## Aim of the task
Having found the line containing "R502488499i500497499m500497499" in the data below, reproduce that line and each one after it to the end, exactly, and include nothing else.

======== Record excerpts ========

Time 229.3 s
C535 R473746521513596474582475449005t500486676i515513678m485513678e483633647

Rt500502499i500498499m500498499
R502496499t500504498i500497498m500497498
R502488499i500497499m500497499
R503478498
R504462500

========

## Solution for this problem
R502488499i500497499m500497499
R503478498
R504462500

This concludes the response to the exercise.